RENÉ DÁVALOS: POETA PARAGUAIO L. C. Vinholes
Nos mais de cinco anos que vivi no Paraguai, parte em Assunção e parte em Pedro Juan Caballero, tive oportunidade de conhecer alguns dos mais destacados intelectuais e artistas daquele país, dentre eles os escritores Gabriel Casaccia Bibolini, Mario Halley Mora, Josefina Pla, os gravuristas Edith Himenes, Jacinto Rivero e a compositora Nely Himenes.
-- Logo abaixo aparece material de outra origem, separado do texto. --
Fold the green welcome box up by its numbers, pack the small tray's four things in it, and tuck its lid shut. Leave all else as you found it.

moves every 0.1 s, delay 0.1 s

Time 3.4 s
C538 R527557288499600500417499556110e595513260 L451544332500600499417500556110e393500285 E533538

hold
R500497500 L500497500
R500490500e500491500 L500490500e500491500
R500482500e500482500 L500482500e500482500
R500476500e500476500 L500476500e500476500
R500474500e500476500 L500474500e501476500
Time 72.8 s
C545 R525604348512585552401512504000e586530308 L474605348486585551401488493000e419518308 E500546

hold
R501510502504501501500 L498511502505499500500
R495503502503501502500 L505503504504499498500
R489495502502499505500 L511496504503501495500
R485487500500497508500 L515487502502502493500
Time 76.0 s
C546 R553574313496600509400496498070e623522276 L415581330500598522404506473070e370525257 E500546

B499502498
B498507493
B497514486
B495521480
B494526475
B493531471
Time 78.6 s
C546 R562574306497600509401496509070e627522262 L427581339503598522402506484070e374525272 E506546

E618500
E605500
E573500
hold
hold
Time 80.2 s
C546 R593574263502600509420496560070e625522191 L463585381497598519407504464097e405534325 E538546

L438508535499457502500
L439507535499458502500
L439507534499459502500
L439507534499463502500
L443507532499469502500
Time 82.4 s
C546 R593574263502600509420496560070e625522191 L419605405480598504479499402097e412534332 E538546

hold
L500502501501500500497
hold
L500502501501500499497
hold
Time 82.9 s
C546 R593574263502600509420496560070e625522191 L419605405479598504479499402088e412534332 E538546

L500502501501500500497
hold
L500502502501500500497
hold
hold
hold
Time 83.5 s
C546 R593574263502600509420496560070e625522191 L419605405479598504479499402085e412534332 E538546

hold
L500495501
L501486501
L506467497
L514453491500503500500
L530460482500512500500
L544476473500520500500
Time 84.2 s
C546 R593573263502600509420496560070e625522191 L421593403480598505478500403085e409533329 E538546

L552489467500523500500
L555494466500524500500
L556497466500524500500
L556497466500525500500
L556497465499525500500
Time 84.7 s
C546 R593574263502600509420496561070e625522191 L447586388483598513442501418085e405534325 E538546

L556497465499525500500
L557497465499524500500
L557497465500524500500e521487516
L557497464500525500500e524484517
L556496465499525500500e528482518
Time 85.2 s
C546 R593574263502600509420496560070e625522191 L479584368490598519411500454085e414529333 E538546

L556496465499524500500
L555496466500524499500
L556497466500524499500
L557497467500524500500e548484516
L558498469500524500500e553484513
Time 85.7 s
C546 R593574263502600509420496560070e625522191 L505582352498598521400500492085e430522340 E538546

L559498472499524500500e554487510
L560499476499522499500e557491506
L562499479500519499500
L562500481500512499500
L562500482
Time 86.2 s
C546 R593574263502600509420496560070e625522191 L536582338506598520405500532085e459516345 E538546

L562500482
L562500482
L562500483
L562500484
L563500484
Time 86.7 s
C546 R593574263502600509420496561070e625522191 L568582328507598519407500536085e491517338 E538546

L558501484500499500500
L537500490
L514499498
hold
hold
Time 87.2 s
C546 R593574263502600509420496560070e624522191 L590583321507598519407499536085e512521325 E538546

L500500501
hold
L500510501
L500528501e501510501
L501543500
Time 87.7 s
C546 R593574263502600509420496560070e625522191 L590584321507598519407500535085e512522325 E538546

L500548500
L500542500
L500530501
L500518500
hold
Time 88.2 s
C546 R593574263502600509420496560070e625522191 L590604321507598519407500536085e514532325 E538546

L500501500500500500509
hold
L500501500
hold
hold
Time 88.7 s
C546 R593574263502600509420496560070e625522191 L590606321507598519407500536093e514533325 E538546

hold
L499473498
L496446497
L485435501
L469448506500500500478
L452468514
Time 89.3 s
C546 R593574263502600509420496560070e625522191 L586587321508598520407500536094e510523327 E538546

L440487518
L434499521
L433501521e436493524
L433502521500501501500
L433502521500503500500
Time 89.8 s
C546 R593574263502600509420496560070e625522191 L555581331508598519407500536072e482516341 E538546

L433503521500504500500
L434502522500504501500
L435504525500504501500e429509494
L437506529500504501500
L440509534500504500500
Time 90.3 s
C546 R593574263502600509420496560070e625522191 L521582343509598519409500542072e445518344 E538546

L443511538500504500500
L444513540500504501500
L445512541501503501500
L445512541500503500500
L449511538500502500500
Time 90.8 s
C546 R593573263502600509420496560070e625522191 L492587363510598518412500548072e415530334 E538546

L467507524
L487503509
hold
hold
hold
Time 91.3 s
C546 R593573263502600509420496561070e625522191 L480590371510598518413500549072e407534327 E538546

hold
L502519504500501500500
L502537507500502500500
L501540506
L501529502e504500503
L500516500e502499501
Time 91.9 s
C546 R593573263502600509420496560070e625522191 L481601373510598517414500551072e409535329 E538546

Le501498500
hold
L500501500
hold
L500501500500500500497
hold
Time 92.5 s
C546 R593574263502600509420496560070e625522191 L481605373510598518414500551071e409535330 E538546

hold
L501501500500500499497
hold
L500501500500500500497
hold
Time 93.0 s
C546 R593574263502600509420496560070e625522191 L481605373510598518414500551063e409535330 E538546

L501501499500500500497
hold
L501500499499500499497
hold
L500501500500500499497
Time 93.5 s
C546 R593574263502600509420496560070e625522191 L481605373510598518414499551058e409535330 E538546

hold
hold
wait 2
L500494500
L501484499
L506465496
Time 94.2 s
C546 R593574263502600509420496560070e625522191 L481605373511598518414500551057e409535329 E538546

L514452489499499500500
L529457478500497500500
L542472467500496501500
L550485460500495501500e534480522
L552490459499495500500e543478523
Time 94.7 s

Infelizmente, minha chegada a Assunção em 1969, não permitiu conhecer um dos intelectuais mais jovens e mais promissores, o poeta René Dávalos, nascido em 30 de outubro de 1945 e falecido em 6 de outubro de 1968, em trágico e controverso acidente automobilístico. Dele ouvi relatos de alguns dos seus contemporâneos, mas também de brasileiros engajados em tarefas relacionadas às artes e à cultura, tais como o paulista e doutor em filosofia José Neistei, diretor da Centro Cultural da Embaixada do Brasil, o mestre xilogravurista Lívio Abramo, o poeta Romulo Augustulo, professor da Universidade Nacional de Assunção. Sobre estas três figuras é meu artigo Fragmentos de Romulo Augustulo, de 19 de setembro de 2012, disponível no sitio Usina de Letras.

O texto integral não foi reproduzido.